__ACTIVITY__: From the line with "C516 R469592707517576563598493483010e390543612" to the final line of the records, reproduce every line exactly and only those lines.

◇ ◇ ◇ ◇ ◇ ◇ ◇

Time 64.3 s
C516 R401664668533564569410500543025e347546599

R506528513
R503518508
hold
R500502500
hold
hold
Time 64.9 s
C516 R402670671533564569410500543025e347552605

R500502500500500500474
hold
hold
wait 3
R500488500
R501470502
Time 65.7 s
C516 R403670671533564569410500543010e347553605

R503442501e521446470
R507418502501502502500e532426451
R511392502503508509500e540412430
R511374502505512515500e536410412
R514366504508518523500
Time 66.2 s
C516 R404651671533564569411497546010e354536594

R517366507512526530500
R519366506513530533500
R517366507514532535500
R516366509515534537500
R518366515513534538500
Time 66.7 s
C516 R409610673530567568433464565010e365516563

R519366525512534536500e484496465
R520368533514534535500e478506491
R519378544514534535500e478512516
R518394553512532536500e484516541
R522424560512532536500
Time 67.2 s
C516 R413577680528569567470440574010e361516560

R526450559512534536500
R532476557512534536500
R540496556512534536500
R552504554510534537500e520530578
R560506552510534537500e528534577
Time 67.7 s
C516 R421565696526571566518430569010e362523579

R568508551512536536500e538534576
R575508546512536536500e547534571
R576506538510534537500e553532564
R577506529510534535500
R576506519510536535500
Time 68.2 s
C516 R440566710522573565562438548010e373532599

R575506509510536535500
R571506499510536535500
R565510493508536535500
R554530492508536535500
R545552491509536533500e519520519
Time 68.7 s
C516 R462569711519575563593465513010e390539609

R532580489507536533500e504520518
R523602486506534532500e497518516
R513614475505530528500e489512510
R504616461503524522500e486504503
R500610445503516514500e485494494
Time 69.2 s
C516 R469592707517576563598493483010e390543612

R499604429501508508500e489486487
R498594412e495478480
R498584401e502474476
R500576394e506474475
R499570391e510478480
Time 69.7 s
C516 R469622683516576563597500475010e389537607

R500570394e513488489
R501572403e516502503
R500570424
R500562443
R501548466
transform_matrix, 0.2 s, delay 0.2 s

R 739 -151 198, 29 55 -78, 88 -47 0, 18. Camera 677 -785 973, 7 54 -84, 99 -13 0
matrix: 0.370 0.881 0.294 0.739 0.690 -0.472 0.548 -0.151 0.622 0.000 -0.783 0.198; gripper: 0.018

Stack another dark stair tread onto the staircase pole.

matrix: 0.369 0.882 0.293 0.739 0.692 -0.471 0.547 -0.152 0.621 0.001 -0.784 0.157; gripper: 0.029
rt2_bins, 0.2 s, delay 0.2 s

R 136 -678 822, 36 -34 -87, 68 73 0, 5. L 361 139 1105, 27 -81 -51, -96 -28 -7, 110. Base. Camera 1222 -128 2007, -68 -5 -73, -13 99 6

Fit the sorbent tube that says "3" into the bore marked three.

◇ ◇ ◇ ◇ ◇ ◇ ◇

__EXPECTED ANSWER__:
C516 R469592707517576563598493483010e390543612

R499604429501508508500e489486487
R498594412e495478480
R498584401e502474476
R500576394e506474475
R499570391e510478480
Time 69.7 s
C516 R469622683516576563597500475010e389537607

R500570394e513488489
R501572403e516502503
R500570424
R500562443
R501548466
transform_matrix, 0.2 s, delay 0.2 s

R 739 -151 198, 29 55 -78, 88 -47 0, 18. Camera 677 -785 973, 7 54 -84, 99 -13 0
matrix: 0.370 0.881 0.294 0.739 0.690 -0.472 0.548 -0.151 0.622 0.000 -0.783 0.198; gripper: 0.018

Stack another dark stair tread onto the staircase pole.

matrix: 0.369 0.882 0.293 0.739 0.692 -0.471 0.547 -0.152 0.621 0.001 -0.784 0.157; gripper: 0.029
rt2_bins, 0.2 s, delay 0.2 s

R 136 -678 822, 36 -34 -87, 68 73 0, 5. L 361 139 1105, 27 -81 -51, -96 -28 -7, 110. Base. Camera 1222 -128 2007, -68 -5 -73, -13 99 6

Fit the sorbent tube that says "3" into the bore marked three.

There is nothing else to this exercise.